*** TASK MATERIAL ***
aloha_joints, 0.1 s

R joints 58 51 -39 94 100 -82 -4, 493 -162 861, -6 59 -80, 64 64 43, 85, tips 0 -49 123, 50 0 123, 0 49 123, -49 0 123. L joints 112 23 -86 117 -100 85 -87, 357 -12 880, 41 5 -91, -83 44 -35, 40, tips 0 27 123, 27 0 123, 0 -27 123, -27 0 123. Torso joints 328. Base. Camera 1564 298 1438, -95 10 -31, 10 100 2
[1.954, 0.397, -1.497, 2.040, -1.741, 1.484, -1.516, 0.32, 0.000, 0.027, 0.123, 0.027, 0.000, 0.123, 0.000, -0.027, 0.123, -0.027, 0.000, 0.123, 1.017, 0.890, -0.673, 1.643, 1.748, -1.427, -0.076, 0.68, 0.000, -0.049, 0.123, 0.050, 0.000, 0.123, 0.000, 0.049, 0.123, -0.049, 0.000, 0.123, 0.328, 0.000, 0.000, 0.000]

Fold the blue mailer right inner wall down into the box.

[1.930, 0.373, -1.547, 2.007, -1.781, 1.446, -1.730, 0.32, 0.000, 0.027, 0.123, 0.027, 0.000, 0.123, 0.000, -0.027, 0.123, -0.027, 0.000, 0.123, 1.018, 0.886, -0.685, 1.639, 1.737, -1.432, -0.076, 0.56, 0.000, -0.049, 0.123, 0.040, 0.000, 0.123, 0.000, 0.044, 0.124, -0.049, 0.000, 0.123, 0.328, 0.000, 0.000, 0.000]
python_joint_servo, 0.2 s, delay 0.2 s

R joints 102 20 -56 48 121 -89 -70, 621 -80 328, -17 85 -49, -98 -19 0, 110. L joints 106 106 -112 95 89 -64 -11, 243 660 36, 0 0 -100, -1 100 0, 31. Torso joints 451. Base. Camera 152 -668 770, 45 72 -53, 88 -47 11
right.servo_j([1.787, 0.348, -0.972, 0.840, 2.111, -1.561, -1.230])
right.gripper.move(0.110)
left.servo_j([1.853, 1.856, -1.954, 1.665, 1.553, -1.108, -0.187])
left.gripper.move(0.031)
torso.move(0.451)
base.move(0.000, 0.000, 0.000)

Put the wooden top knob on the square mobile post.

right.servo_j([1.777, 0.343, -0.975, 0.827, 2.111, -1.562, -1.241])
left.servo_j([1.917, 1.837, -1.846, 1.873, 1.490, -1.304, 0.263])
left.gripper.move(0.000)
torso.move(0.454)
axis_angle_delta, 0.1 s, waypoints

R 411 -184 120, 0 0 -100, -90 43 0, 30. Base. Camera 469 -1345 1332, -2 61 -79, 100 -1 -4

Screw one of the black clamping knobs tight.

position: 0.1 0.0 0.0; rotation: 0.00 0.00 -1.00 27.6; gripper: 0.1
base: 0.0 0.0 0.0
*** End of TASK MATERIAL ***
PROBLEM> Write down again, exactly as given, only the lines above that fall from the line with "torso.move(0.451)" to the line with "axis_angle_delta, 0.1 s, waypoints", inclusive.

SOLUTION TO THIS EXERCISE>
torso.move(0.451)
base.move(0.000, 0.000, 0.000)

Put the wooden top knob on the square mobile post.

right.servo_j([1.777, 0.343, -0.975, 0.827, 2.111, -1.562, -1.241])
left.servo_j([1.917, 1.837, -1.846, 1.873, 1.490, -1.304, 0.263])
left.gripper.move(0.000)
torso.move(0.454)
axis_angle_delta, 0.1 s, waypoints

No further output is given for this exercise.